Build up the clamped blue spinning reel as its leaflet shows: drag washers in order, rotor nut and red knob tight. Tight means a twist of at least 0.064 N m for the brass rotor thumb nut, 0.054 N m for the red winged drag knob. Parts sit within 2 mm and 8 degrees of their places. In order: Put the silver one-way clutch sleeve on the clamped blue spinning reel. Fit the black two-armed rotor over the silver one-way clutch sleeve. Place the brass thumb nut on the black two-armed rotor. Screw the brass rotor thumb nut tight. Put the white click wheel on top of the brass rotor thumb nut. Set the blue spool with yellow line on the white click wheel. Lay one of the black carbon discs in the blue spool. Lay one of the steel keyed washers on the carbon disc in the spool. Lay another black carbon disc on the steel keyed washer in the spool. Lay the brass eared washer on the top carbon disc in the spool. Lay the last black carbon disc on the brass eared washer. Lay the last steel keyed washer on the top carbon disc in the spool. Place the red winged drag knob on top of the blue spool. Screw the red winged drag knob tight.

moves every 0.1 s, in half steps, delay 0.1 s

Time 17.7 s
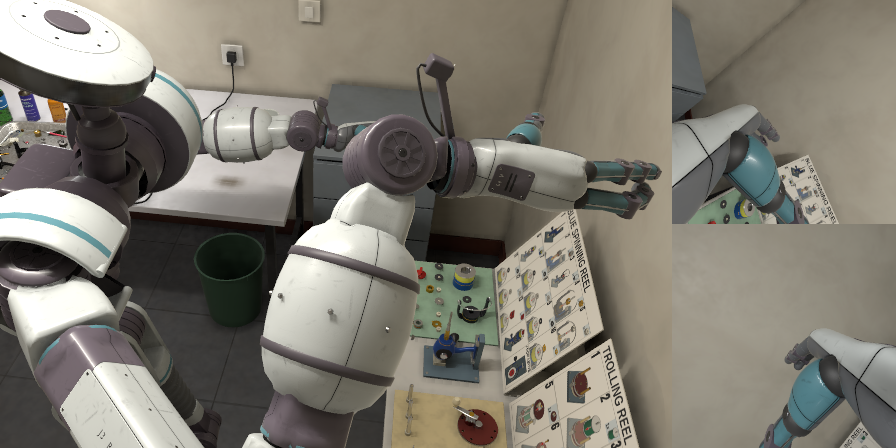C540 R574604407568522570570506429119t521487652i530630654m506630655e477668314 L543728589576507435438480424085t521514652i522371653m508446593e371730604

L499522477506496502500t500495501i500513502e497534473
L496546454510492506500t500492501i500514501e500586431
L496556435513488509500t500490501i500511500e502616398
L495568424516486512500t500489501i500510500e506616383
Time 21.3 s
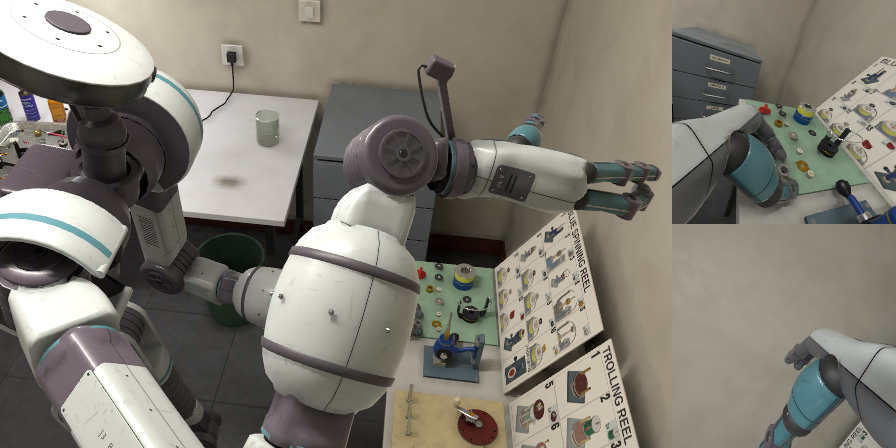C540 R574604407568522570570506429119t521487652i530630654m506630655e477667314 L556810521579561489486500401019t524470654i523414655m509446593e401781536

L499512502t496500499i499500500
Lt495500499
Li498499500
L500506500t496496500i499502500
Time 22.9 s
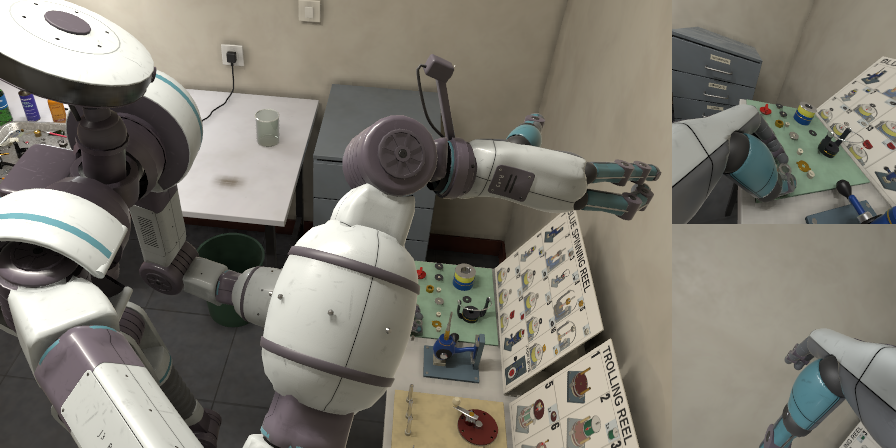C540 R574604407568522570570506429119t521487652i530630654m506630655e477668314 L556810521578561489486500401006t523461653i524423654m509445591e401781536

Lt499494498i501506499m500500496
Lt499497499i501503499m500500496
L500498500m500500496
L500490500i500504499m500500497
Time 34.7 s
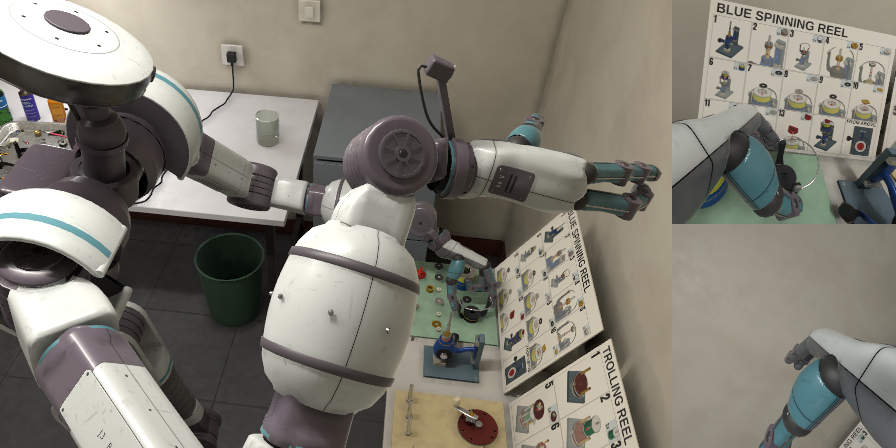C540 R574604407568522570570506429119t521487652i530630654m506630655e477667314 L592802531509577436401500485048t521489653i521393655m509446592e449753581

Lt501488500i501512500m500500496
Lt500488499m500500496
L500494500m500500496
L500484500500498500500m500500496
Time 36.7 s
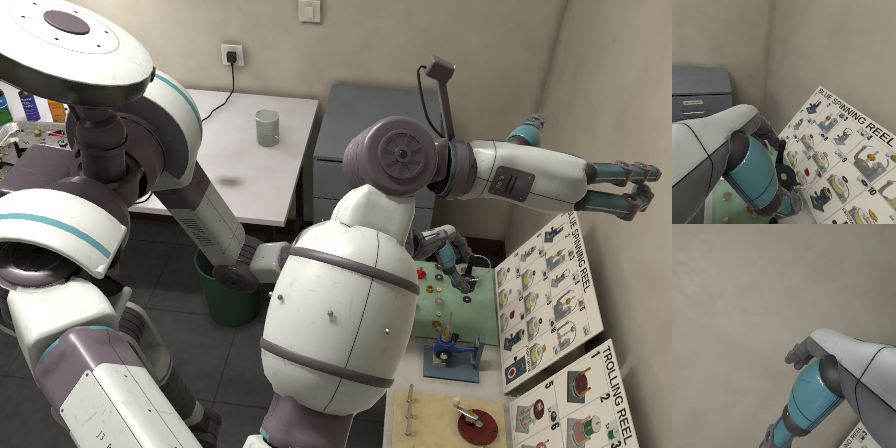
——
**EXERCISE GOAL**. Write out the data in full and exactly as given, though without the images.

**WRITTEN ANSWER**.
Build up the clamped blue spinning reel as its leaflet shows: drag washers in order, rotor nut and red knob tight. Tight means a twist of at least 0.064 N m for the brass rotor thumb nut, 0.054 N m for the red winged drag knob. Parts sit within 2 mm and 8 degrees of their places. In order: Put the silver one-way clutch sleeve on the clamped blue spinning reel. Fit the black two-armed rotor over the silver one-way clutch sleeve. Place the brass thumb nut on the black two-armed rotor. Screw the brass rotor thumb nut tight. Put the white click wheel on top of the brass rotor thumb nut. Set the blue spool with yellow line on the white click wheel. Lay one of the black carbon discs in the blue spool. Lay one of the steel keyed washers on the carbon disc in the spool. Lay another black carbon disc on the steel keyed washer in the spool. Lay the brass eared washer on the top carbon disc in the spool. Lay the last black carbon disc on the brass eared washer. Lay the last steel keyed washer on the top carbon disc in the spool. Place the red winged drag knob on top of the blue spool. Screw the red winged drag knob tight.

moves every 0.1 s, in half steps, delay 0.1 s

Time 17.7 s
C540 R574604407568522570570506429119t521487652i530630654m506630655e477668314 L543728589576507435438480424085t521514652i522371653m508446593e371730604

L499522477506496502500t500495501i500513502e497534473
L496546454510492506500t500492501i500514501e500586431
L496556435513488509500t500490501i500511500e502616398
L495568424516486512500t500489501i500510500e506616383
Time 21.3 s
C540 R574604407568522570570506429119t521487652i530630654m506630655e477667314 L556810521579561489486500401019t524470654i523414655m509446593e401781536

L499512502t496500499i499500500
Lt495500499
Li498499500
L500506500t496496500i499502500
Time 22.9 s
C540 R574604407568522570570506429119t521487652i530630654m506630655e477668314 L556810521578561489486500401006t523461653i524423654m509445591e401781536

Lt499494498i501506499m500500496
Lt499497499i501503499m500500496
L500498500m500500496
L500490500i500504499m500500497
Time 34.7 s
C540 R574604407568522570570506429119t521487652i530630654m506630655e477667314 L592802531509577436401500485048t521489653i521393655m509446592e449753581

Lt501488500i501512500m500500496
Lt500488499m500500496
L500494500m500500496
L500484500500498500500m500500496
Time 36.7 s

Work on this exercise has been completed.